Relic Quest used to be a huge event. We did some fantastic single-day gatherings back in The Day.

ALICE IN WONDERLAND. 200 players and 70+ characters in full costumes including Lion and Unicorn, Walrus and Carpenter, a deck of Card Guards, King and Queen of Hearts, two Alice's (one traditional Disney, one American Magee style), Jabberwocky, living chess board, Cheshire cat, hookah smoking Caterpillar, White Rabbit, talking flowers, the Caucus Race ... 16 encounter areas running simultaneously. Epic.

INCARNATIONS OF IMMORTALITY. The avatars of Time, Death, Fate, Nature, Good, and Evil (and others) all died and their Objects of Power are scattered across the land, guarded by creatures, traps, and puzzles intended to weed out the unworthy. The rules evolve as new incarnations are created or destroyed, leading to new strategies and gameplay as the day progressed.

ORCS VS HUMANS. Zug zug! Pre-WOW days when we set up mines for mining, marked trees for harvesting, and collected tokens that let teams upgrade from single sword peons to elven archers to ogre warriors to powerful mages. Spread out across 50 acres, two teams battled for hours to overcome the enemy.

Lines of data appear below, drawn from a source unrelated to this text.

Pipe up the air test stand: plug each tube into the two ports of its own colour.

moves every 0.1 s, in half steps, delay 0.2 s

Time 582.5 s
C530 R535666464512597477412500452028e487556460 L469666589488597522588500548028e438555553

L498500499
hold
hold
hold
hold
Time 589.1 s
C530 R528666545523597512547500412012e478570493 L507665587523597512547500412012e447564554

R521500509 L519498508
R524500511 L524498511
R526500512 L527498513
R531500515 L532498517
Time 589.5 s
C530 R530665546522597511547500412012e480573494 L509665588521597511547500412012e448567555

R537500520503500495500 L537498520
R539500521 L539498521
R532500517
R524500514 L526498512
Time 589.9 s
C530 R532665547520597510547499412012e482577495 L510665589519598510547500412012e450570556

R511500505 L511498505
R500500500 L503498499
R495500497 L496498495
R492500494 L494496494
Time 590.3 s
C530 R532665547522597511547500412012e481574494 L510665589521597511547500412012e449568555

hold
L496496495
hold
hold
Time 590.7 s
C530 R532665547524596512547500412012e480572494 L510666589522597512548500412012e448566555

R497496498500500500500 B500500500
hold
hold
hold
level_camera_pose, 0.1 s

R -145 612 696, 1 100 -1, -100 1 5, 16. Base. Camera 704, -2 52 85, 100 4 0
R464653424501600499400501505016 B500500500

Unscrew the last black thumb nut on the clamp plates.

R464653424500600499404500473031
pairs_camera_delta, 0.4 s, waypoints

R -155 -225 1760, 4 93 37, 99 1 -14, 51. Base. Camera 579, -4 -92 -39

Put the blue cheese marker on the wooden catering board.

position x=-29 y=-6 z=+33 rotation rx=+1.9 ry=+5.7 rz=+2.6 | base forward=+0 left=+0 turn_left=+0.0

These were full day events, with drinks and snacks, unique garb and rules, sometimes with weeks of role-playing leading up to it. Hundreds of folks would turn up, even other kingdoms would turn out in droves.

Then when it was over we'd invade Cici's Pizza or a cheap Chinese buffet en masse, still in our garb.

Man those were some great times.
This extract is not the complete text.